Жажда жизни. В 1921 году Гуго фон Гофмансталь опубликовал статью под названием «Суррогат грез», в которой он отождествлял понятие «широкий зритель» с основной массой населения крупных промышленных городов - с фабричными рабочими, мелкими служащими и другими подобными категориями. Их мысли, писал он, обеднены той жизнью, на которую их обрекает общество. В языке они подозревают средство, используемое этим обществом для контроля над ними, и поэтому они боятся языка; кроме того, они опасаются, как бы знания, почерпнутые из газет или преподанные на собраниях, не увели их еще дальше от той жизни, которая, как им подсказывают их собственные чувства, и есть сама жизнь. Поэтому они ищут утешения в кинематографе с его немыми фильмами, тем более привлекательными для них своей немотой. Там кинозритель этого типа находит более полную жизнь, в которой ему отказывает общество. Он грезил о ней еще в детские годы, а теперь кино заменяет ему эти мечтания [ 21 ] .
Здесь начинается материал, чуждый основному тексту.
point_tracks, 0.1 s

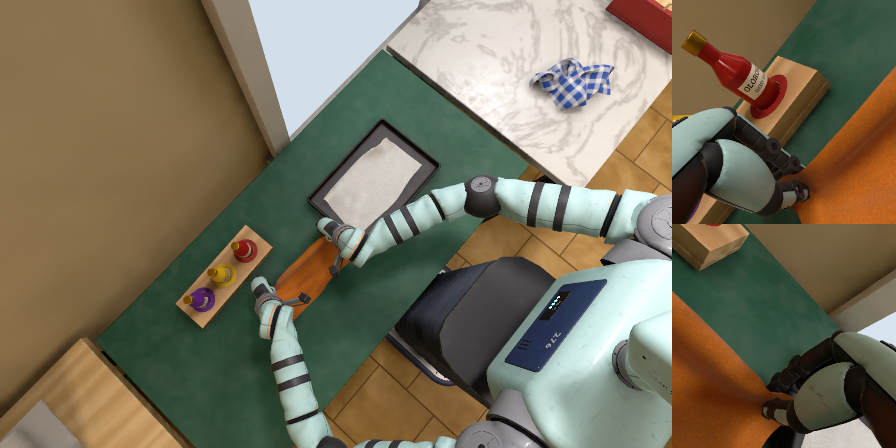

Гофмансталь как будто намекает на многочисленные фильмы, рассказывающие о карьерах удачливых людей или позволяющие заглянуть в мир богатых бездельников [ 22 ] . Однако на самом деле Гофмансталю безразличны экономические и социальные запросы рабочих и мелкой буржуазии; не волнует его и шаблонность сюжетов, служащих для этих запросов отдушиной. Его по-настоящему интересует только вопрос о способности кино удовлетворять некие глубоко гнездящиеся, почти метафизические желания, которые он приписывает трудовым классам и объясняет причинами, связанными со своей личной классовой принадлежностью и влиянием своей собственной интеллектуальной среды. По утверждению Гофмансталя, для массового зрителя сидеть в кинотеатре и смотреть фильм -это примерно все равно, что «лететь по воздуху с дьяволом Асмодеем, срывающим крыши со всех домов, обнажающим тайны чужих жизней». Иначе говоря, он имеет в виду, что кино предлагает жизнь в ее неисчерпаемом богатстве тому зрителю, который такой жизни лишен. И он сравнивает сны, показываемые на экране, со «сверкающим, вечно вертящимся колесом жизни».